At sound of Ezra’s voice in the doorway, he started almost guiltily.

“Well, what is it?”

“Anythin’ you’re wantin’ down to Dudley’s store, sir?”

“No, Ezra.” The captain’s answer seemed uneasy. Under the sharp boring of Ezra’s steely eyes, he quailed. “No, there’s nothing.”

“All right, cap’n!” The old cook remained a moment, observing. Then with the familiarity of long years, he queried:

“Takin’ money again, be you? Whistlin’ whales, cap’n, that won’t do!”

“Ezra! What d’you mean, sir!”

“You know, cap’n, we’re gittin’ mighty nigh the bottom o’ the locker.”

“You’re sailing a bit wide, Ezra!”

“Mebbe, sir.” The honest old fellow’s voice expressed deep anxiety. “But you an’ me is cap’n an’ mate o’ this here clipper, an’ money’s money.”

The voices drifting out the open window brought Hal’s head up, listening. The doctor, peering through the blinds, saw him hesitate a moment, peer ’round, then cross the lawn to where, screened by the thick clump of lilac-bushes, he could peek into the room.

“Money’s money, cap’n,” repeated Ezra. “We hadn’t oughta let it go too fast.”

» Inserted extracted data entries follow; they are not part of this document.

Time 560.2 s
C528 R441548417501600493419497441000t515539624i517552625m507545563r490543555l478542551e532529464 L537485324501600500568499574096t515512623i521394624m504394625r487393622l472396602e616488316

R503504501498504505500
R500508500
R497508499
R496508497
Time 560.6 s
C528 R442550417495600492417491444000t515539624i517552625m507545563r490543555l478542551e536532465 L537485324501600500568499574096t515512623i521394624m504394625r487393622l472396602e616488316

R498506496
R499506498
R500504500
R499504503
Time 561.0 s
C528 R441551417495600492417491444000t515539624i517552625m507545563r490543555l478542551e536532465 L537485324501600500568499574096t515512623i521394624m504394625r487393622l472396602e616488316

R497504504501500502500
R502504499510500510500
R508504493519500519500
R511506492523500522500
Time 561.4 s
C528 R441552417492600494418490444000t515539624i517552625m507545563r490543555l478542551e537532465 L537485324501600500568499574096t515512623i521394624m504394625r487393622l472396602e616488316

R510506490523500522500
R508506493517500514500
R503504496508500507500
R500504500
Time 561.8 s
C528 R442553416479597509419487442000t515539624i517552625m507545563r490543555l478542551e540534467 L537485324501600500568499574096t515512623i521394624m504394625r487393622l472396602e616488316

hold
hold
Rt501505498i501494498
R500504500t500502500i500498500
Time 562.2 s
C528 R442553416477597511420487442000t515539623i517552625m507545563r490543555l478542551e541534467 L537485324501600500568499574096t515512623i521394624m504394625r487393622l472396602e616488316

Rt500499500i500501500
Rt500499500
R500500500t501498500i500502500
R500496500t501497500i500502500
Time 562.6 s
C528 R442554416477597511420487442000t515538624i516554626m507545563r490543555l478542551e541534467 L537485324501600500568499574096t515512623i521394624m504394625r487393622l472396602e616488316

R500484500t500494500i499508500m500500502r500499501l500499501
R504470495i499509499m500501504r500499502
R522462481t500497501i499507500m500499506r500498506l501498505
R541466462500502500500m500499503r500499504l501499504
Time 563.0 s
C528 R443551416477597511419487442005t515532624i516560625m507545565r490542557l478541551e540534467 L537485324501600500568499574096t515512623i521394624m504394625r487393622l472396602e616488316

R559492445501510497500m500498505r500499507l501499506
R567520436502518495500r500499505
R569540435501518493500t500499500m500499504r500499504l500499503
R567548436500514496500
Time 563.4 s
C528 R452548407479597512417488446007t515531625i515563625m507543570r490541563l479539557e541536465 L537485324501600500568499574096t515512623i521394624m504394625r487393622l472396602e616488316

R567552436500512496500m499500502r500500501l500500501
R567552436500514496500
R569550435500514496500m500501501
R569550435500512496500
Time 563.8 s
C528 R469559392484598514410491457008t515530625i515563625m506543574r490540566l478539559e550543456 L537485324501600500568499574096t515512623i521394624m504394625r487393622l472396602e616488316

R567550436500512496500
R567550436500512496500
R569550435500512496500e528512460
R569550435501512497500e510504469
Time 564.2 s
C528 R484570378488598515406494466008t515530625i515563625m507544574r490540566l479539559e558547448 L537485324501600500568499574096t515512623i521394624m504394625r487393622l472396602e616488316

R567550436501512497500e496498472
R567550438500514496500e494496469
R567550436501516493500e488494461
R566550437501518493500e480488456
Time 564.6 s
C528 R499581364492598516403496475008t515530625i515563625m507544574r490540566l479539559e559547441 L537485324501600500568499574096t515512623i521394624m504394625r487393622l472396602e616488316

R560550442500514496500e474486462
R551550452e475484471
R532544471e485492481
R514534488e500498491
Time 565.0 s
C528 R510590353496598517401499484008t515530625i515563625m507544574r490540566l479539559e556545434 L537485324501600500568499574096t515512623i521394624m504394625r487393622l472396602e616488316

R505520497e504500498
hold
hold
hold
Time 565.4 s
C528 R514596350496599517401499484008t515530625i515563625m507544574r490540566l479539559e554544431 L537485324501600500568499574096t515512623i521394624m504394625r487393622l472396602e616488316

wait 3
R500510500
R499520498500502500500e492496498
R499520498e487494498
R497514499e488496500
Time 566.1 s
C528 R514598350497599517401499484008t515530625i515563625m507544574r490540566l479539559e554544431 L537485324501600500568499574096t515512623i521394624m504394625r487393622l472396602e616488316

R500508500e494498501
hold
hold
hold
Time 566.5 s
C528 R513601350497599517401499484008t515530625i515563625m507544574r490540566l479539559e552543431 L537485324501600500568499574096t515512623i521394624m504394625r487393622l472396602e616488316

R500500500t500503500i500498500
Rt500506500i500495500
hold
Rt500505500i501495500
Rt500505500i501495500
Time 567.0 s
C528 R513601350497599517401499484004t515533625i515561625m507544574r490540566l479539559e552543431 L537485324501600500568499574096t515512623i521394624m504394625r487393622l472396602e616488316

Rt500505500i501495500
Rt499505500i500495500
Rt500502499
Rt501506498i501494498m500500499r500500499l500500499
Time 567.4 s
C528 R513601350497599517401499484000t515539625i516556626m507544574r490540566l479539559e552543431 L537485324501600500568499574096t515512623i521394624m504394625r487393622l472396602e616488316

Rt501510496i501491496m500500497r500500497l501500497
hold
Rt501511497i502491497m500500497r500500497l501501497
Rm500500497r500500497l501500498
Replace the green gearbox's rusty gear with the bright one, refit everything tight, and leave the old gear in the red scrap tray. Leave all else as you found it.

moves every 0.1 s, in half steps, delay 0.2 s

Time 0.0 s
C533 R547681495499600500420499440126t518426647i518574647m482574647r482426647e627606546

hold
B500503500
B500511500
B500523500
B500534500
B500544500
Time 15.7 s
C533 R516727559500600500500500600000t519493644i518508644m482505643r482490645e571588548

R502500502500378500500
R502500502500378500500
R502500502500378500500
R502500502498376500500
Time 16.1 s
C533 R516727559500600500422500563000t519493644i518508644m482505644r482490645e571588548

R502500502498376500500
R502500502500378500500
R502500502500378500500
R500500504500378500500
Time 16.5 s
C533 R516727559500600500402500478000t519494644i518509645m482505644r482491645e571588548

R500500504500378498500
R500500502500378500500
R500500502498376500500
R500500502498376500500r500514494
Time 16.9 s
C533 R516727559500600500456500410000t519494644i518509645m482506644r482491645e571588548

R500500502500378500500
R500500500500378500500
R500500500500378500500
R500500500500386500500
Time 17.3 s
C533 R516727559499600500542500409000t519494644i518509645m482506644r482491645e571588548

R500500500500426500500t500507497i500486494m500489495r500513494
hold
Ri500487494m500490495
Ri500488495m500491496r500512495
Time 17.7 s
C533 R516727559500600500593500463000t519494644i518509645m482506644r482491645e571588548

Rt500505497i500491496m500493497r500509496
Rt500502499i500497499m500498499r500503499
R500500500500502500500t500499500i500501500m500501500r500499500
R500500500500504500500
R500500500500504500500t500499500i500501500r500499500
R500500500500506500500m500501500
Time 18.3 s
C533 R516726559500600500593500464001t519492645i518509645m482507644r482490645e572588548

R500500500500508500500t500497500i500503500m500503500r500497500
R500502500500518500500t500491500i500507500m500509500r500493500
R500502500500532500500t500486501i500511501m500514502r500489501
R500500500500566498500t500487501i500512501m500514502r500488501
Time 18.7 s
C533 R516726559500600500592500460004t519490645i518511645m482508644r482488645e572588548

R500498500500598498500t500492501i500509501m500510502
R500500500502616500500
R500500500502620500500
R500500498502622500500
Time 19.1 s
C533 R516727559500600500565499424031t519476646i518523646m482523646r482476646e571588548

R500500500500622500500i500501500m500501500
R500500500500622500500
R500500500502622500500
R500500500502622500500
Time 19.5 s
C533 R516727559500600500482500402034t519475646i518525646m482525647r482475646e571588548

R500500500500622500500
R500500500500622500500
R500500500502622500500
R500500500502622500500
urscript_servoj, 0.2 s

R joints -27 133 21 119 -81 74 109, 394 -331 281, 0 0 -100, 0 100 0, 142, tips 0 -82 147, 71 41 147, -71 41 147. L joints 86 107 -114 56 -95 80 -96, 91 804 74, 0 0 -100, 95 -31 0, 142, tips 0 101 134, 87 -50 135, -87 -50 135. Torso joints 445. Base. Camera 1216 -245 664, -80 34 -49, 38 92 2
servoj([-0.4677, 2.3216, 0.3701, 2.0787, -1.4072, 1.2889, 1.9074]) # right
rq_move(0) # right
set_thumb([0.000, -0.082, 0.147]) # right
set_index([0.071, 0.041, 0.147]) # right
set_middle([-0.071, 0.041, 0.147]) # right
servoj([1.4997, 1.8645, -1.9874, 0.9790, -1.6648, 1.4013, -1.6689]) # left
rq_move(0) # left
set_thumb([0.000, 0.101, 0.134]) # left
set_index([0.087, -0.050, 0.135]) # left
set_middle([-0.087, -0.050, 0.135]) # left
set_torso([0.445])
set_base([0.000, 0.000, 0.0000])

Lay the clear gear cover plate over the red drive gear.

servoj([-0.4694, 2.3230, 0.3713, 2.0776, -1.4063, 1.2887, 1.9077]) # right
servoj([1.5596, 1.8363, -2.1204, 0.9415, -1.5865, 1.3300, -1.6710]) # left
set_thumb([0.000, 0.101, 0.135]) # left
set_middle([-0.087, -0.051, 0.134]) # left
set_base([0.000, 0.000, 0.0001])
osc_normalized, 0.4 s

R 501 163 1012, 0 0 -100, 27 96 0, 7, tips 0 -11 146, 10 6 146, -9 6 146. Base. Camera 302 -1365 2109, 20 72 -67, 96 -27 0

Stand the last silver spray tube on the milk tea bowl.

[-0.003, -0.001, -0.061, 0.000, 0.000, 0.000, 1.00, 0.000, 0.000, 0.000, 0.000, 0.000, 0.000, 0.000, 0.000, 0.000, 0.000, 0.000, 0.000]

“There’s lots of better things in this world than money, Ezra,” said the captain, strangely ill at ease.

“Mebbe, sir, but it takes money to buy ’em,” the cook retorted. “I ain’t a two-dollar-worry man fer a one-dollar loss, but still I know a dollar’s a good little friend.”

“Happiness is better,” affirmed the captain. “What I’m going to spend this money for now will bring me happiness. Better than all the money in the world, is being contented with your lot.”